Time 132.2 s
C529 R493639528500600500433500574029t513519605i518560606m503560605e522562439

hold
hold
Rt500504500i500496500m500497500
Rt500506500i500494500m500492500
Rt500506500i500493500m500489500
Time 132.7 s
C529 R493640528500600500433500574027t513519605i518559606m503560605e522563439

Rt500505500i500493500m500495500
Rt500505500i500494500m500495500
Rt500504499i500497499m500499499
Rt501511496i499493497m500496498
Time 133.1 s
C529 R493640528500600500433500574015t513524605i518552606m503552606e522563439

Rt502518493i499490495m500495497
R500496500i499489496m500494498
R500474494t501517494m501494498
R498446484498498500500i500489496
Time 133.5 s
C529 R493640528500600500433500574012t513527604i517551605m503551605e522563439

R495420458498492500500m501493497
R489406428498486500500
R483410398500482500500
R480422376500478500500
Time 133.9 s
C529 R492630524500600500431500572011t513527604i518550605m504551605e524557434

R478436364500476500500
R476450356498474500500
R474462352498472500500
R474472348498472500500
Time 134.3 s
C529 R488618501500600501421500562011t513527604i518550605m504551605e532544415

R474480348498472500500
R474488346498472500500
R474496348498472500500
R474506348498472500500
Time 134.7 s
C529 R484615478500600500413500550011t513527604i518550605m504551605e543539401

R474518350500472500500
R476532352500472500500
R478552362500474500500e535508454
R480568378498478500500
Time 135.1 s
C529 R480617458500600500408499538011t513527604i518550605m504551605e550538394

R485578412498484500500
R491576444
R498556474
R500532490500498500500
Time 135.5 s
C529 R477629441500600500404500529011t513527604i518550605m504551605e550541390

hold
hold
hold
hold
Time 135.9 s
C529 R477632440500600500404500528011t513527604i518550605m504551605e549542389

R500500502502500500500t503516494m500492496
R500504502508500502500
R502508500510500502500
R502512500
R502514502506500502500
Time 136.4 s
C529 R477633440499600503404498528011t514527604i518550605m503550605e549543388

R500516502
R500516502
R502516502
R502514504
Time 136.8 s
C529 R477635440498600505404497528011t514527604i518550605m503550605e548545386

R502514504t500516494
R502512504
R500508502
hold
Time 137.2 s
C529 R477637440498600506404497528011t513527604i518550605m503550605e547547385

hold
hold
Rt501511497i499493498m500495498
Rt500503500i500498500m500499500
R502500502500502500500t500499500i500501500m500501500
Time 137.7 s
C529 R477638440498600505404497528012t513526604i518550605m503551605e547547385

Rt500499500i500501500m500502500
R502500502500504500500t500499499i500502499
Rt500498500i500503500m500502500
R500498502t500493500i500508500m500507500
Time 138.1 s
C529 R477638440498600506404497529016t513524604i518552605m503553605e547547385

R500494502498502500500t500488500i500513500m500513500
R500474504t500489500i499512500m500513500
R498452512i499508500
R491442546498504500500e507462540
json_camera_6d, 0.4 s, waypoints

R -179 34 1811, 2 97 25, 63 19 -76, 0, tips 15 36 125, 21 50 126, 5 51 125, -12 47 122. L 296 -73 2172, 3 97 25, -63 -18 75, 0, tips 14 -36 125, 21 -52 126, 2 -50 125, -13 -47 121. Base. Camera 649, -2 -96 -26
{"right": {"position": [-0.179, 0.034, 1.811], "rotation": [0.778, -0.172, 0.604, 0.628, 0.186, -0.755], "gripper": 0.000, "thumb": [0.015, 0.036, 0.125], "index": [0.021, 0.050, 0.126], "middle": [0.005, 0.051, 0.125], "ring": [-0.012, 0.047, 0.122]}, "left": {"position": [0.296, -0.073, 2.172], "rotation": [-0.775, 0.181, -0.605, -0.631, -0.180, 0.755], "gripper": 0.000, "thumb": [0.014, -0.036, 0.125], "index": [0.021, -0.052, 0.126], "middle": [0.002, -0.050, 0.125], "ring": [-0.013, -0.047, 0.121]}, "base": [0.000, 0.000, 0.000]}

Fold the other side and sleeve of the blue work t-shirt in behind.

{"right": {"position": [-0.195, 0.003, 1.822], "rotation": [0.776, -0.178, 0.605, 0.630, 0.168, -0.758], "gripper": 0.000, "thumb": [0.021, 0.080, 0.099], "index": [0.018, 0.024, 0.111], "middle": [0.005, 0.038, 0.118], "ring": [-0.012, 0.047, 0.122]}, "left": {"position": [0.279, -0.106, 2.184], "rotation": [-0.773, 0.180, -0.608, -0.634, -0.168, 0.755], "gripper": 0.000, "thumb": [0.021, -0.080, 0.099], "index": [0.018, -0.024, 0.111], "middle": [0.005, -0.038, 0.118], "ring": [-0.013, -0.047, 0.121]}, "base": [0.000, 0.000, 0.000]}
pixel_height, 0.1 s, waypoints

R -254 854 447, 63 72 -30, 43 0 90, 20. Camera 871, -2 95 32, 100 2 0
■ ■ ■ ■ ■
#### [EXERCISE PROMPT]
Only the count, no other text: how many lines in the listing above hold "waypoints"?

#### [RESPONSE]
2